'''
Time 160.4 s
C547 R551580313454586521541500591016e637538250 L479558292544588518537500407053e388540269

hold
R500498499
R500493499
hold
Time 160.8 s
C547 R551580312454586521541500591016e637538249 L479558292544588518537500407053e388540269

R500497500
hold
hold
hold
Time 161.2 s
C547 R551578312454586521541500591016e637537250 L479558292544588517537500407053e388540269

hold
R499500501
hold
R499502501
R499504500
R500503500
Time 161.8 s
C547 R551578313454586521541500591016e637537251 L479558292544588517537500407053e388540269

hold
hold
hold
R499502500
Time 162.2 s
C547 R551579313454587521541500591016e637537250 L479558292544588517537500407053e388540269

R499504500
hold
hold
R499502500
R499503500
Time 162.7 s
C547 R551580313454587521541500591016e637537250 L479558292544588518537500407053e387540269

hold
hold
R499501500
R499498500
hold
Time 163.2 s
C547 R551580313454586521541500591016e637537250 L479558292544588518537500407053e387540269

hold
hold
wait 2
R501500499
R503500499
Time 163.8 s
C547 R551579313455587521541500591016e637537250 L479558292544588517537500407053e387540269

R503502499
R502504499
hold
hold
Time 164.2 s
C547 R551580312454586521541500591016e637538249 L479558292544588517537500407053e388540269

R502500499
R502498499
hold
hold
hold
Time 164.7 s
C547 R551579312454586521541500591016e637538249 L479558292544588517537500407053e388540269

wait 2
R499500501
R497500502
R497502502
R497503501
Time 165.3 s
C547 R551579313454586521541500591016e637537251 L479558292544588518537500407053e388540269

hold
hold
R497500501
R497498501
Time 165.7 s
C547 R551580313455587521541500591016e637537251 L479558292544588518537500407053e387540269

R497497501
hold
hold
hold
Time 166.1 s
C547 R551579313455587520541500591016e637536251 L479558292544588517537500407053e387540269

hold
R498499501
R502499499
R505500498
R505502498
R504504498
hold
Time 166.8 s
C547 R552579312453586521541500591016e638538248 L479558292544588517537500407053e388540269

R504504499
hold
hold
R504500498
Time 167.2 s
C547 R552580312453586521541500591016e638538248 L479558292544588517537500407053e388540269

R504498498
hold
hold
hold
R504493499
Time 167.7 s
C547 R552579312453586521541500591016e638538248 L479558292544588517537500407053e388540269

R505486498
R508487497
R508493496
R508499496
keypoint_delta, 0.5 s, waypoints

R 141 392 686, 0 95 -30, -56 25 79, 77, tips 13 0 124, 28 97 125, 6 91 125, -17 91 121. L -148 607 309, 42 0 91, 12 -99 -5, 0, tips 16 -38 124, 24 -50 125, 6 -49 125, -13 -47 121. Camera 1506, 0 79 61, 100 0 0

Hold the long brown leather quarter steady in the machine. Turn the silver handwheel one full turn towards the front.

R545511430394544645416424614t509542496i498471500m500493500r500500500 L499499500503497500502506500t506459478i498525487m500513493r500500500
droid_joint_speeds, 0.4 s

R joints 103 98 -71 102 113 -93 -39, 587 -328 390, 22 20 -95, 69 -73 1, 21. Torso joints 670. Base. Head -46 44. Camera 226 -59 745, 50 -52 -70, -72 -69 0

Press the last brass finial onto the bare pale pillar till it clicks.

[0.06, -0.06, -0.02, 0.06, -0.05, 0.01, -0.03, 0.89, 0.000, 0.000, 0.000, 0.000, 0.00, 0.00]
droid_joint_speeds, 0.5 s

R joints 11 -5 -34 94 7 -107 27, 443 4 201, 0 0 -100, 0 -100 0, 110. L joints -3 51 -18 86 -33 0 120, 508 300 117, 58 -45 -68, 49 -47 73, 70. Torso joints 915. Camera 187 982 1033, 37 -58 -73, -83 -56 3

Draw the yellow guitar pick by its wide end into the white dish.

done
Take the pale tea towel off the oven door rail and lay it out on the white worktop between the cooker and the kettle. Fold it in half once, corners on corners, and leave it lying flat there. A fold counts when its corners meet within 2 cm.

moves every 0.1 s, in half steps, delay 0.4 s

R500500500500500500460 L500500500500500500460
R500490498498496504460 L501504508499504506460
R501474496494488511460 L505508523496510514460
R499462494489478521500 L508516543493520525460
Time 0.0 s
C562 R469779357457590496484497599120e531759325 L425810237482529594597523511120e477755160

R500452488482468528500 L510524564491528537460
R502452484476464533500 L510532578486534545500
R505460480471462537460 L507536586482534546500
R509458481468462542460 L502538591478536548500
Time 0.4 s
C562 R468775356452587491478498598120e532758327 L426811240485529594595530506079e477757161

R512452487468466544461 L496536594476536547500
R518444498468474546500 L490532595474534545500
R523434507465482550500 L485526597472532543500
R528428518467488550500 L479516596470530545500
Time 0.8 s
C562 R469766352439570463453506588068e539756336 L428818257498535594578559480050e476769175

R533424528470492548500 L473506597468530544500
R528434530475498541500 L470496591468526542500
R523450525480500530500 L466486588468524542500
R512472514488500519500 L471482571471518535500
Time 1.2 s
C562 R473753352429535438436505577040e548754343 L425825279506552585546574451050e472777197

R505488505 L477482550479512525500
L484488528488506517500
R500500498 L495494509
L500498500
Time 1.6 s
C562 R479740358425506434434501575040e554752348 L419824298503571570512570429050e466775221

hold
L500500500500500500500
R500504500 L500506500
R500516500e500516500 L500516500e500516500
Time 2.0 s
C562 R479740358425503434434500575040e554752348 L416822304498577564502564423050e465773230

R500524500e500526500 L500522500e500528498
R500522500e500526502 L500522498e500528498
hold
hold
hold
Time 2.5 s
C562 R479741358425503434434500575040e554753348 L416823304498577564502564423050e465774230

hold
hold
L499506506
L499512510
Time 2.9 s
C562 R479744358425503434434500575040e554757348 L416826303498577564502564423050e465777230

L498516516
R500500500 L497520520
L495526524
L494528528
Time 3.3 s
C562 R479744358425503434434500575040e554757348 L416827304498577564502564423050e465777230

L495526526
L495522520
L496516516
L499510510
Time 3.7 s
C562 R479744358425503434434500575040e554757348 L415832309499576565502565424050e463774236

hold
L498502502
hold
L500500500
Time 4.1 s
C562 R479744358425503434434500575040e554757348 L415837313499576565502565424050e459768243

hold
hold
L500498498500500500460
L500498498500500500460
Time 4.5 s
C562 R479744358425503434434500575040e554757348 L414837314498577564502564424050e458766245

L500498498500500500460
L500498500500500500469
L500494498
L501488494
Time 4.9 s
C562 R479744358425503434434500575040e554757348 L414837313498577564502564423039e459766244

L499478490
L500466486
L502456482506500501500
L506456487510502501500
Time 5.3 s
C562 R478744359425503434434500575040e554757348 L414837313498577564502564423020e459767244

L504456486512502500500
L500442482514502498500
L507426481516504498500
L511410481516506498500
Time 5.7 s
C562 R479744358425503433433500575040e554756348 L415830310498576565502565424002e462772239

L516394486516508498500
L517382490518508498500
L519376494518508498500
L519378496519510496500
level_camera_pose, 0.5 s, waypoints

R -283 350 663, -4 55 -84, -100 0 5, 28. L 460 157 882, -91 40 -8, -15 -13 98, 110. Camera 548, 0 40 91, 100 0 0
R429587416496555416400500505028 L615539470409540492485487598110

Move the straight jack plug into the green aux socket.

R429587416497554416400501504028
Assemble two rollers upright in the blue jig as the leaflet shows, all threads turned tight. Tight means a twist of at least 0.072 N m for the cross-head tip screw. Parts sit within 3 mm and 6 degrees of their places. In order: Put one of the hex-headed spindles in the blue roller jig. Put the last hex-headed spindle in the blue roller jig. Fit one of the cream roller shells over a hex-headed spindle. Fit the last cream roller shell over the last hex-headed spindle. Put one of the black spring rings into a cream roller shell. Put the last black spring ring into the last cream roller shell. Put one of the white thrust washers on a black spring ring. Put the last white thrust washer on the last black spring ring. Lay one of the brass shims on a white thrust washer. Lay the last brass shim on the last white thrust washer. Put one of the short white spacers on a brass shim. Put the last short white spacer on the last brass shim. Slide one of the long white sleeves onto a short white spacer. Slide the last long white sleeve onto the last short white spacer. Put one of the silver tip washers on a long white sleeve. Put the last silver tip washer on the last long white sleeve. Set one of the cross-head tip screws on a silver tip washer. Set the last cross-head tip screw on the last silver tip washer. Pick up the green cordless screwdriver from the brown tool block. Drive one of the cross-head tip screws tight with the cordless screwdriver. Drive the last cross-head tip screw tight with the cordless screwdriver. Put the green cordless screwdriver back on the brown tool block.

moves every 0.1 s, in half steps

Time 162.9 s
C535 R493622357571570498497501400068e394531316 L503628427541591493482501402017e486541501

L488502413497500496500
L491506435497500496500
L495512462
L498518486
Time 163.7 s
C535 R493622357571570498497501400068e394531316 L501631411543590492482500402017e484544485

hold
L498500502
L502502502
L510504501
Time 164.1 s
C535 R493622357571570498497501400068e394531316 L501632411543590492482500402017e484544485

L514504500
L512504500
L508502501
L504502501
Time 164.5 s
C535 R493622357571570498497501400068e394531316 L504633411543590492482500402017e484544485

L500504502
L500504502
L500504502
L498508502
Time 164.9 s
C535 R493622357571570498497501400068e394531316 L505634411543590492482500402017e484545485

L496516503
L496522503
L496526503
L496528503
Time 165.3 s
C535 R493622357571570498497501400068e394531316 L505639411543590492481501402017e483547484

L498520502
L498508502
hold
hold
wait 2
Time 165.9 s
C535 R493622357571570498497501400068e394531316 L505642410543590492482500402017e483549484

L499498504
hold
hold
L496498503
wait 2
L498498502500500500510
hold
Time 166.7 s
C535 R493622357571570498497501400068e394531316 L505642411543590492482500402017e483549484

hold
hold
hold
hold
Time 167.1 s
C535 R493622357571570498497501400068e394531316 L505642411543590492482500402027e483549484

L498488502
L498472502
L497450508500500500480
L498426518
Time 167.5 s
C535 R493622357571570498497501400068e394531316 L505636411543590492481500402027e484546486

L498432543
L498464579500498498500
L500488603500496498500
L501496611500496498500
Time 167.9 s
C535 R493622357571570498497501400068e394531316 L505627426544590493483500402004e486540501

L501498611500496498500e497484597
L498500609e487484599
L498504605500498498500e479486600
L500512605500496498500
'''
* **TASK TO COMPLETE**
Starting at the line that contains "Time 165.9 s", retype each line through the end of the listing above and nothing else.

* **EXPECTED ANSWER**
Time 165.9 s
C535 R493622357571570498497501400068e394531316 L505642410543590492482500402017e483549484

L499498504
hold
hold
L496498503
wait 2
L498498502500500500510
hold
Time 166.7 s
C535 R493622357571570498497501400068e394531316 L505642411543590492482500402017e483549484

hold
hold
hold
hold
Time 167.1 s
C535 R493622357571570498497501400068e394531316 L505642411543590492482500402027e483549484

L498488502
L498472502
L497450508500500500480
L498426518
Time 167.5 s
C535 R493622357571570498497501400068e394531316 L505636411543590492481500402027e484546486

L498432543
L498464579500498498500
L500488603500496498500
L501496611500496498500
Time 167.9 s
C535 R493622357571570498497501400068e394531316 L505627426544590493483500402004e486540501

L501498611500496498500e497484597
L498500609e487484599
L498504605500498498500e479486600
L500512605500496498500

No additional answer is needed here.